Intersections of Education for All and the Convention on the Rights of Persons with Disabilities: Explaining the Conflicting International Cadences of Inclusive Schooling
DOI:
https://doi.org/10.53308/ide.v2i2.190Keywords:
Education for All, Convention on the Rights of Persons with Disabilities, international educational governance, inclusive schooling, marginalization, disability.Abstract
Intersections of Education for All and the Convention on the Rights of Persons with Disabilities: Explaining the conflicting international cadences of inclusive schooling): Education for All (EFA) was encapsulated in a series of UN summits and conventions throughout the 1990s. In 2000, governments around the world adopted the Dakar Framework that addressed education for both development and the eradication of poverty. In 2006, changes in the global landscape for those with disabilities emerged with the Convention on the Rights of Persons with Disabilities (CRPD).

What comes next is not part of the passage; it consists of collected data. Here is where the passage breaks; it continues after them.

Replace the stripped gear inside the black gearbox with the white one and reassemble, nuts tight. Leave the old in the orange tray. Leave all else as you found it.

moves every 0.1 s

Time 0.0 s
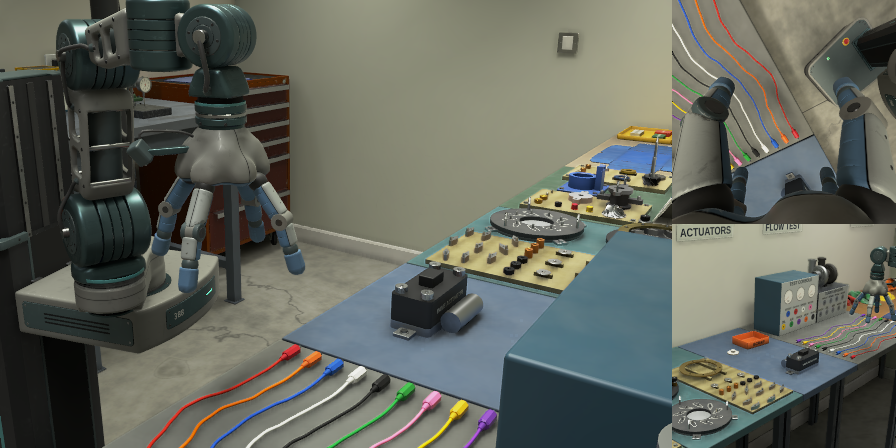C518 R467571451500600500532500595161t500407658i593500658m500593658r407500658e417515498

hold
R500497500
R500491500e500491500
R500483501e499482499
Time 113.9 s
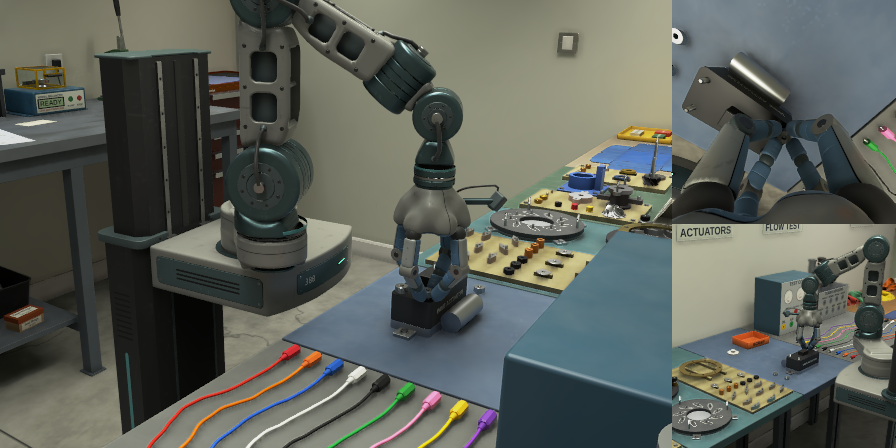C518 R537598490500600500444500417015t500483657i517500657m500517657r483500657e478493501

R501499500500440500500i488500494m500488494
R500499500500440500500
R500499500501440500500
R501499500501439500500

Although the cadences differ, both the CRPD and EFA clearly identify inclusive education as one of the key strategies to address issues of marginalization and exclusion. Yet only 2 to 3 percent of those with disabilities go to school and, in the vast majority of education systems around the world, inclusive schooling remains extremely limited, if not non-existent.

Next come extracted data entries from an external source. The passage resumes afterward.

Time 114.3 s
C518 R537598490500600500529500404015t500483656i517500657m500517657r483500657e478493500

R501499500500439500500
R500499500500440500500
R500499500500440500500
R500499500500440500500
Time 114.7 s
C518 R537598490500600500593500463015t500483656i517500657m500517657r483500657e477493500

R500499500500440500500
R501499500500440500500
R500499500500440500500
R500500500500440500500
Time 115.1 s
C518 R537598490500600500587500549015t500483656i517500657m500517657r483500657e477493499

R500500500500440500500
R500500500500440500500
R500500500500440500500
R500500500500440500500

This paper centers on the CRPD embedded within the universal policy frameworks of Education for All. It explicitly draws attention to contradictions between the universal EFA and the disability-centric CRPD by assessing aspects such as hard-to-reach children, the invisibility of disabled persons on UNESCO’s statistical maps and in development agendas, and increasing segregation. We conclude that although progress of the CRPD is intimately connected to broad global education governance, the treaty is limited in maintaining an effective, proactive position within policy systems where it has constricted formal authority and financing.